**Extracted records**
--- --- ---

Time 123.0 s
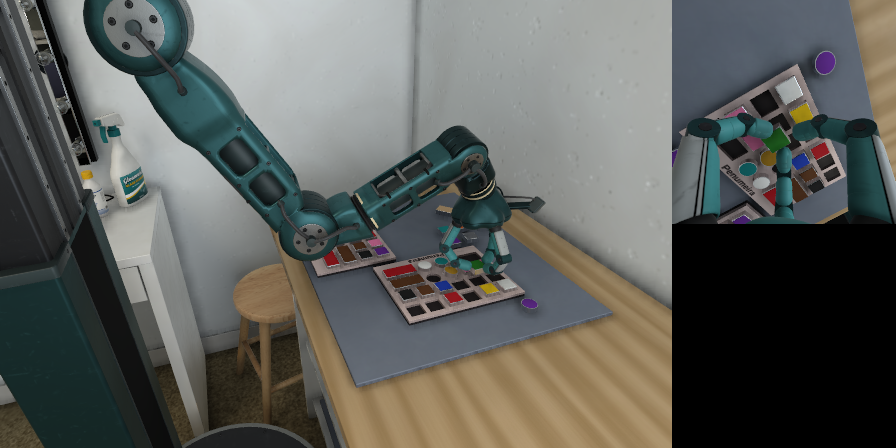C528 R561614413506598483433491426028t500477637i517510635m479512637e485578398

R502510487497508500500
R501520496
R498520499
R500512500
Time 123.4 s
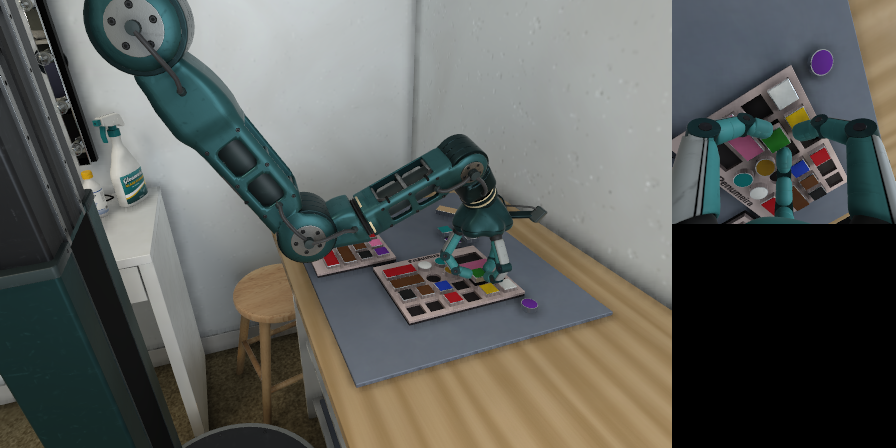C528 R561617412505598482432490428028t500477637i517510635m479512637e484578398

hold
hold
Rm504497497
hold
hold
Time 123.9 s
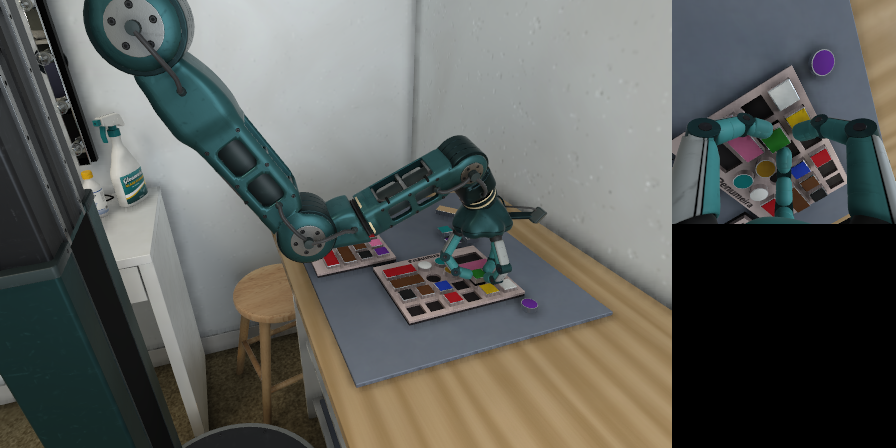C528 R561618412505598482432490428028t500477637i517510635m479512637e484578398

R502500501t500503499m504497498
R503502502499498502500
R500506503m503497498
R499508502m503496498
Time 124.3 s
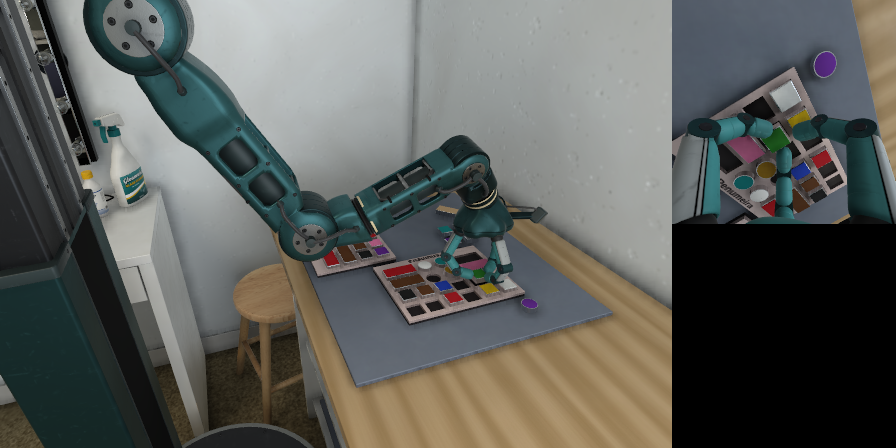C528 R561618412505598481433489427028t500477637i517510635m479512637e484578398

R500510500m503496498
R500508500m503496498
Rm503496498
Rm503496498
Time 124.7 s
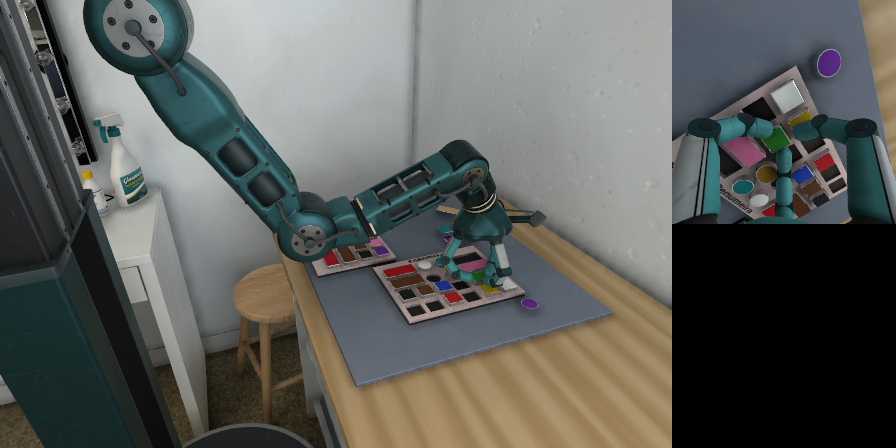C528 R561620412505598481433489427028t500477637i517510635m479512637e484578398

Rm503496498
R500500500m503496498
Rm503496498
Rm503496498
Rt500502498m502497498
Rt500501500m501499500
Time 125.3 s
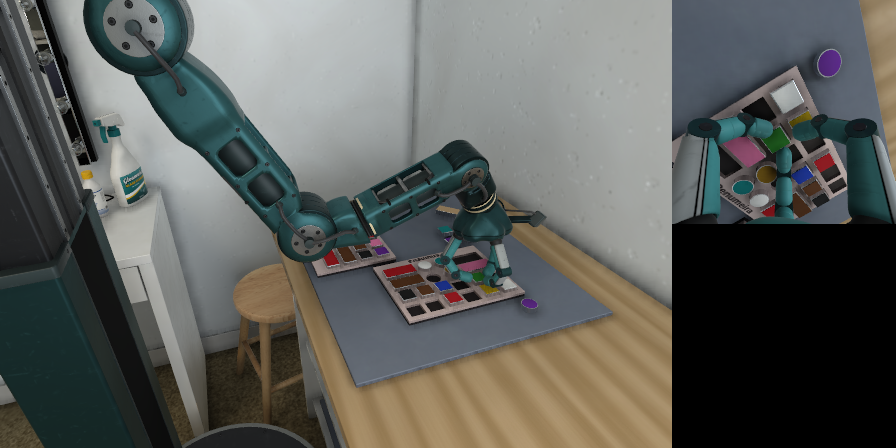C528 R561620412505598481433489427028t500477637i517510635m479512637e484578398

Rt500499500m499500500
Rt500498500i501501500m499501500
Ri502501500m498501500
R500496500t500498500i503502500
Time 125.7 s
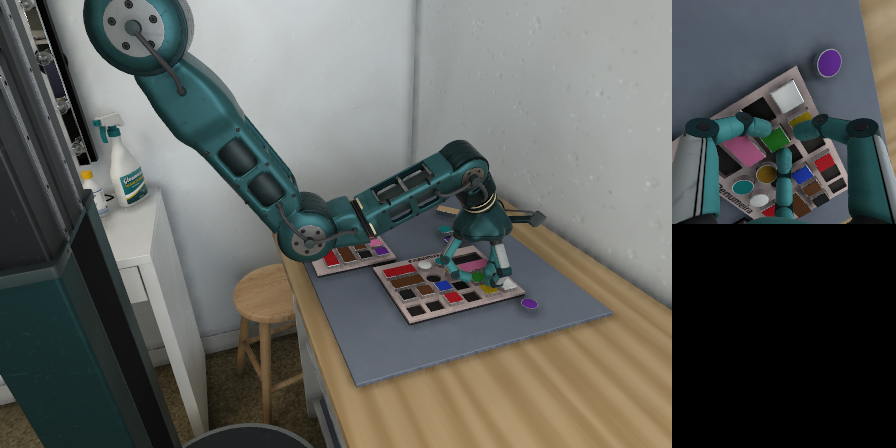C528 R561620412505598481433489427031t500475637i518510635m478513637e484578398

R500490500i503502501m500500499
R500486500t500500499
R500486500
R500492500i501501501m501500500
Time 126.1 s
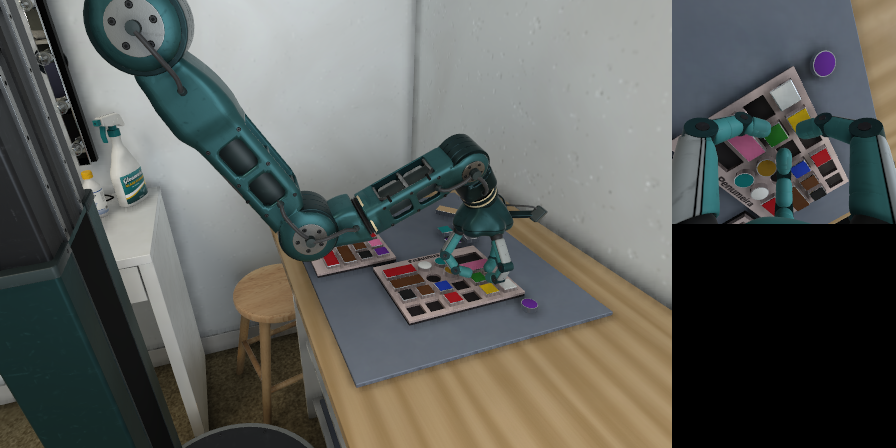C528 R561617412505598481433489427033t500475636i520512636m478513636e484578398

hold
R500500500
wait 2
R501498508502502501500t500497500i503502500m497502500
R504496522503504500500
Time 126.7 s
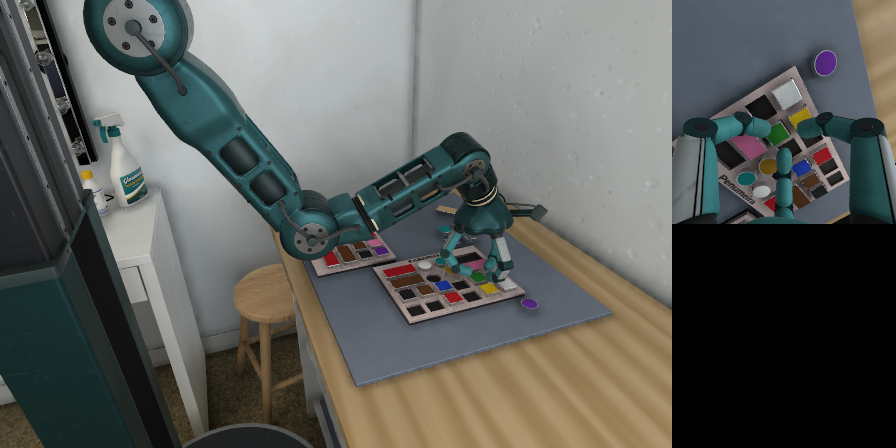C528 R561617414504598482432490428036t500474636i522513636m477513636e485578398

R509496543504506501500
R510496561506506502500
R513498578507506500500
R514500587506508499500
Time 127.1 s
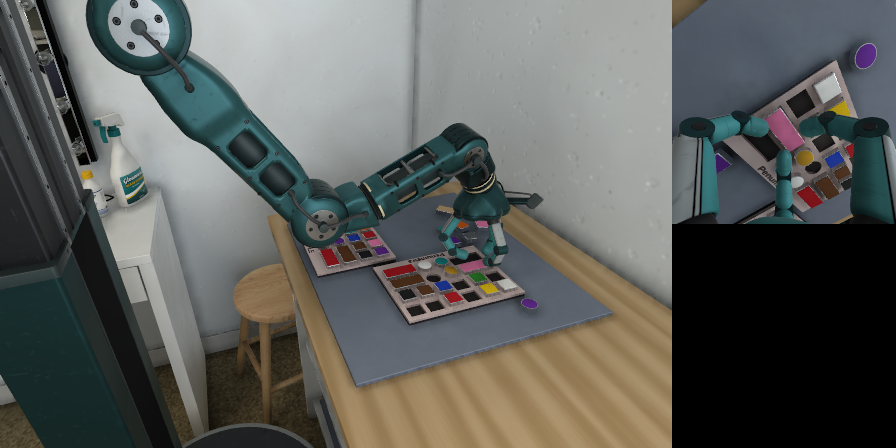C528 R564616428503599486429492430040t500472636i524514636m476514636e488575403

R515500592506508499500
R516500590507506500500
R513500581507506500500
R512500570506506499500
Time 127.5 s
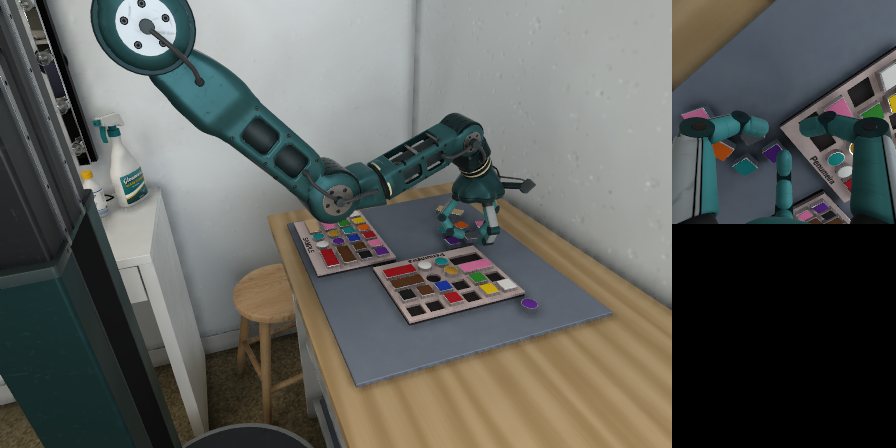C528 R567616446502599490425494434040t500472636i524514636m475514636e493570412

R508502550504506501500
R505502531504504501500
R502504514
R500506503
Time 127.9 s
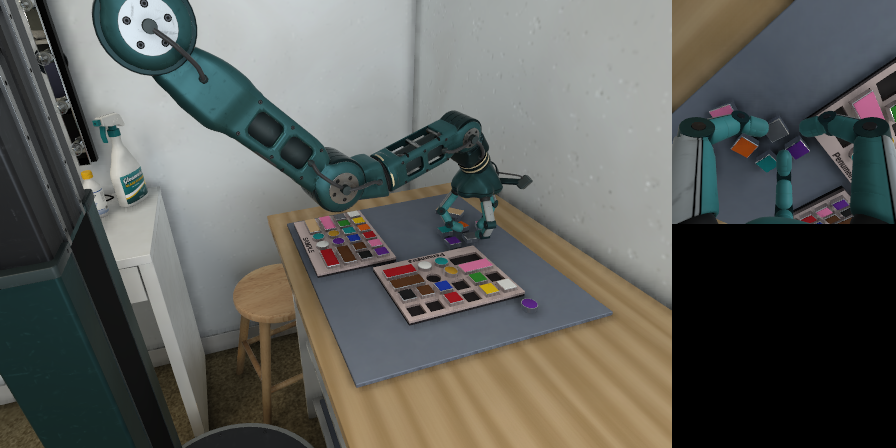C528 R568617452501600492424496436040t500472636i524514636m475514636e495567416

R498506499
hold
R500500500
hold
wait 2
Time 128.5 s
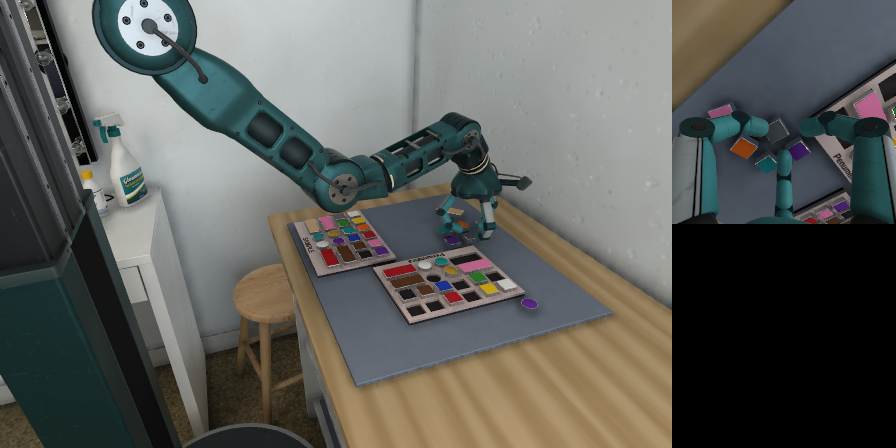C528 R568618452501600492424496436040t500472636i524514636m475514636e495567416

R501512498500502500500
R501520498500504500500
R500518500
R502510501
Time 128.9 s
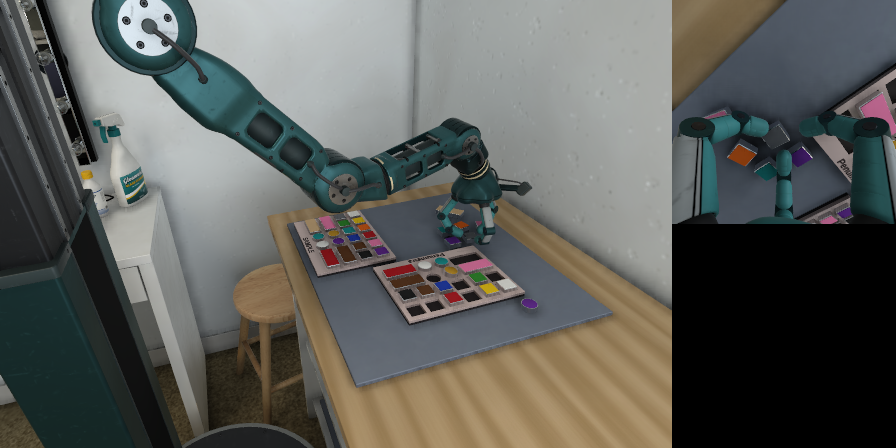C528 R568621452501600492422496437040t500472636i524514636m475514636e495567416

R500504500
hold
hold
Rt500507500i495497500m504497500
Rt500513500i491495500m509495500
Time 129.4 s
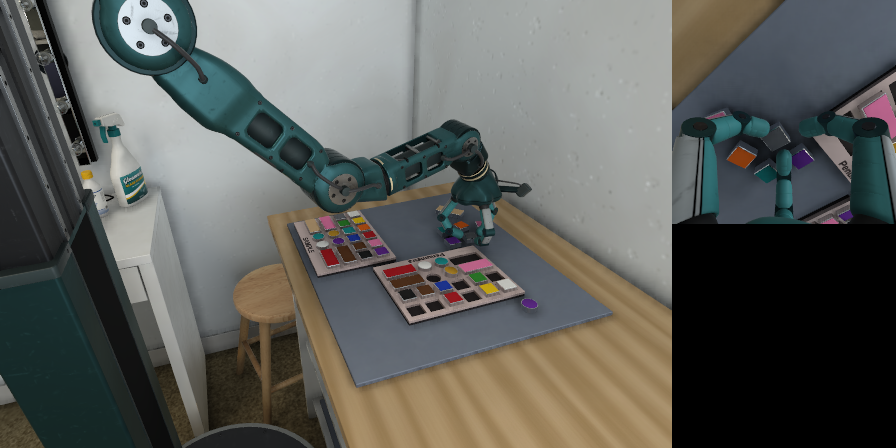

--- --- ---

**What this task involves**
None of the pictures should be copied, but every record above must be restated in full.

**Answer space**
Time 123.0 s
C528 R561614413506598483433491426028t500477637i517510635m479512637e485578398

R502510487497508500500
R501520496
R498520499
R500512500
Time 123.4 s
C528 R561617412505598482432490428028t500477637i517510635m479512637e484578398

hold
hold
Rm504497497
hold
hold
Time 123.9 s
C528 R561618412505598482432490428028t500477637i517510635m479512637e484578398

R502500501t500503499m504497498
R503502502499498502500
R500506503m503497498
R499508502m503496498
Time 124.3 s
C528 R561618412505598481433489427028t500477637i517510635m479512637e484578398

R500510500m503496498
R500508500m503496498
Rm503496498
Rm503496498
Time 124.7 s
C528 R561620412505598481433489427028t500477637i517510635m479512637e484578398

Rm503496498
R500500500m503496498
Rm503496498
Rm503496498
Rt500502498m502497498
Rt500501500m501499500
Time 125.3 s
C528 R561620412505598481433489427028t500477637i517510635m479512637e484578398

Rt500499500m499500500
Rt500498500i501501500m499501500
Ri502501500m498501500
R500496500t500498500i503502500
Time 125.7 s
C528 R561620412505598481433489427031t500475637i518510635m478513637e484578398

R500490500i503502501m500500499
R500486500t500500499
R500486500
R500492500i501501501m501500500
Time 126.1 s
C528 R561617412505598481433489427033t500475636i520512636m478513636e484578398

hold
R500500500
wait 2
R501498508502502501500t500497500i503502500m497502500
R504496522503504500500
Time 126.7 s
C528 R561617414504598482432490428036t500474636i522513636m477513636e485578398

R509496543504506501500
R510496561506506502500
R513498578507506500500
R514500587506508499500
Time 127.1 s
C528 R564616428503599486429492430040t500472636i524514636m476514636e488575403

R515500592506508499500
R516500590507506500500
R513500581507506500500
R512500570506506499500
Time 127.5 s
C528 R567616446502599490425494434040t500472636i524514636m475514636e493570412

R508502550504506501500
R505502531504504501500
R502504514
R500506503
Time 127.9 s
C528 R568617452501600492424496436040t500472636i524514636m475514636e495567416

R498506499
hold
R500500500
hold
wait 2
Time 128.5 s
C528 R568618452501600492424496436040t500472636i524514636m475514636e495567416

R501512498500502500500
R501520498500504500500
R500518500
R502510501
Time 128.9 s
C528 R568621452501600492422496437040t500472636i524514636m475514636e495567416

R500504500
hold
hold
Rt500507500i495497500m504497500
Rt500513500i491495500m509495500
Time 129.4 s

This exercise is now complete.